# Primary decomposition for non-affine schemes

I will call a (nonzero) ring primary if every zero divisor is nilpotent. (This implies that the prime spectrum is irreducible, although the converse does not hold.) An irreducible scheme I will call primary if for every non-empty open set $U$, the ring $\Gamma(U, \mathcal{O})$ is primary.

I will say that a scheme $X$ has a primary decomposition if there exist finitely many primary closed subschemes $Y_i$ such that the morphism $\phi \colon Y = \coprod_i Y_i \to X$ of schemes is surjective and, moreover, for every open $U \subset X$, the induced map $\Gamma(U, \mathcal{O}_X) \to \Gamma(\phi^{-1}(U), \mathcal{O}_Y)$ is injective. (Thus, a section is determined by its restrictions to the $Y_i$.) If I have not made any errors in setting up these definitions, then it is a standard theorem that every Noetherian affine scheme has a primary decomposition.

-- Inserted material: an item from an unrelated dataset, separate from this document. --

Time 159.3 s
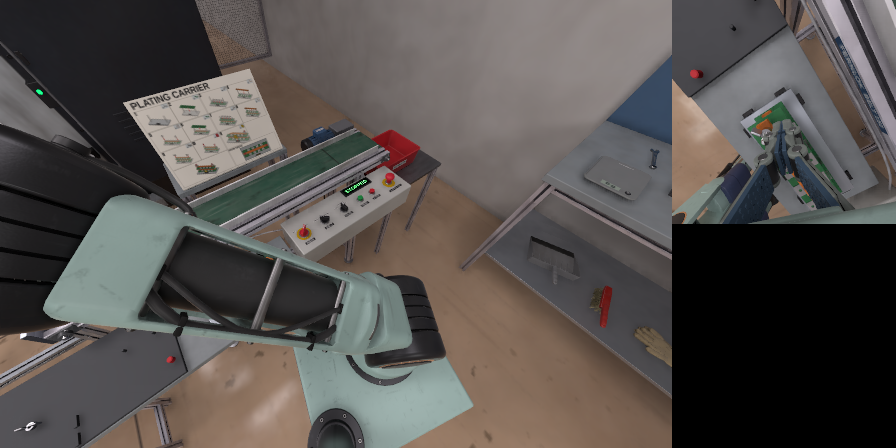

However, these primary decompositions, even if we require them to be minimal, are not unique or canonical. Thus, if they can be glued together for a global construction, this is not immediately obvious.

Do primary decompositions exist for Noetherian schemes in general? If not, are there "reasonable" hypotheses (other than affineness) under which they do exist?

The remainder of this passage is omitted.